Auf dem Gebirge hat man ein Geschrei gehört
Pina Bausch, Théâtre du Chatelêt, Paris
La terre. Pina Bausch aimait la terre. La terre est l’essence de l’homme. C’est la raison pour laquelle, peut être, elle aime y faire déambuler ses danseurs. Le spectacle se compose d’une série de performances alternant mouvement, immobilité, lenteur et vitesse. Ainsi, ce qui ressemble d’emblée à une pièce de théâtre commence. En nombre, des hommes et des femmes longent les murs avant de se lancer dans une course effrénée, rasant les murs.
Certains s’arrêtent, regardent derrière eux : repartent de plus belle. Ils s’échappent, fuient l’invisible, se pourchassent. Le silence est troublé par le seul bruit de leurs pas rapides sur le sol. Dans le silence, toujours, un homme en slip de bain rouge affublé d’un bonnet, s’avance au milieu de la scène, d’enjambées lentes. Il gonfle un ballon rouge pendant si longtemps que celui-ci fini par éclater. Il en gonfle alors un autre, qui éclate à son tour.
Il repart, revenant cette fois-ci accompagné de deux autres hommes. L’un d’eux porte dans ses bras, comme lui, des ballons multicolores. Le troisième homme, en chemise blanche, s’allonge devant eux, dans la terre. Tandis que l’homme au bonnet poursuit son activité première, l’autre vient placer les ballons multicolores sous le corps comme ensommeillé de l’homme allongé. Ce dernier, bientôt infiniment léger, finit par flotter sur les ballons comme sur un nuage.
Tout à coup la scène n’est qu’agitation. D’un côté, une femme se débat, hurle en essayant de s’extraire des griffes des hommes qui l’obligent à embrasser ce qui semble être son promis, ramené lui aussi de force. Les lèvres se frôlent et se séparent. Nous sommes alors projeté dans une scène de noyade, dans laquelle un bateau semble avoir coulé peu auparavant. Une femme, à plat ventre, lève les bras au ciel : des hommes font mine de plonger pour la secourir.
Après l’inquiétude, la fin de l’effort, vient alors un épisode d’une violence sourde, implicite. Une femme s’avance tête baissée au milieu de la scène. Elle subira alors, toujours tête baissée, puis dos nu, les coups de stylo rouge assenés par l’homme au bonnet, après qu’elle eut relevé sa robe. Son visage nous restera inconnu.
« Ca, c’est la classe! » s’écrit une petite dame perchée sur une chaise, la voix rauque, après avoir observé la salle. « Des bras… comme ça, et des hanches… Tu meurs. Tu meurs! ». Elle emportera sa chaise un peu plus loin, au milieu du public, et recommencera la description comique de cet homme qui semble l’émouvoir au plus haut point.

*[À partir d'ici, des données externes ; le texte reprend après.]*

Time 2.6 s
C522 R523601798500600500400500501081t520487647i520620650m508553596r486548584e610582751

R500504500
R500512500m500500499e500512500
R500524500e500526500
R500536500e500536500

Une fois la scène recouverte de sapins découpés à la racine, une jeune femme vient déambuler entre ces corps naturels avant d’être rejoint par une autre, qui amène avec elle une couette blanche et un oreiller. Après s’être allongée, cette dernière se retourne en s’adressant au public de façon inattendue en disant, d’abord calmement, « Come On! » , interjection qui, sans réponse, finira par la faire trépigner d’impatience.
Pina Bausch était résolument fascinée par la beauté, notamment la beauté féminine. Cheveux long, talons, robes décolletées sont à l’honneur : le spectacle est avant tout un hommage à la femme, qui, radieuse, sait élever la voix et rester présente même dans le silence. Toutes ses chorégraphies sont une illustration de l’obsession, de la fragilité, mais également de la puissance de l’Homme, en mettant en valeur les corps de ses danseurs, en les animant autrement.
La bande son, oscillant entre Billie Holliday, Boris Vian, et Gerry Mulligan, nous plonge dans cette atmosphère très spéciale propre à Pina, qui ne va pas sans nous rappeler le merveilleux film réalisé par Wim Wenders à son sujet. Le spectacle joue d’ellipses temporelles et de revirements de situations, abordant violence et joie, comique et tragique, d’une singularité qui est celle d’une chorégraphe intemporelle.